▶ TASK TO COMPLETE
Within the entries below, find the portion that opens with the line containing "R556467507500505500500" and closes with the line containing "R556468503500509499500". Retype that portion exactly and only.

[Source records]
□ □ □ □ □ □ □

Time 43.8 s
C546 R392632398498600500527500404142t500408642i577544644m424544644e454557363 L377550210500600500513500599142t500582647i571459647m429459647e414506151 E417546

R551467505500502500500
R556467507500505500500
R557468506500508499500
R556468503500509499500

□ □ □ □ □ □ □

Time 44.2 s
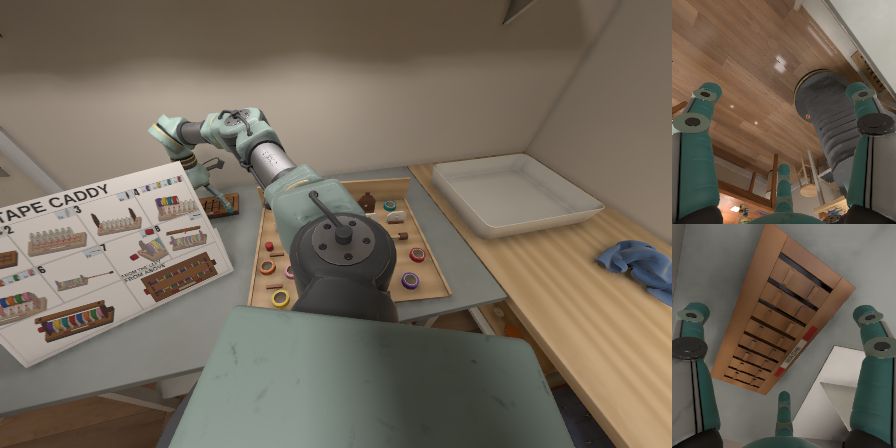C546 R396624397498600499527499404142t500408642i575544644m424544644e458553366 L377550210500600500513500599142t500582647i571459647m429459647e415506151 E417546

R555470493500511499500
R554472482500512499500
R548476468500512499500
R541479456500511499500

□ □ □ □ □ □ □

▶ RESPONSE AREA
R556467507500505500500
R557468506500508499500
R556468503500509499500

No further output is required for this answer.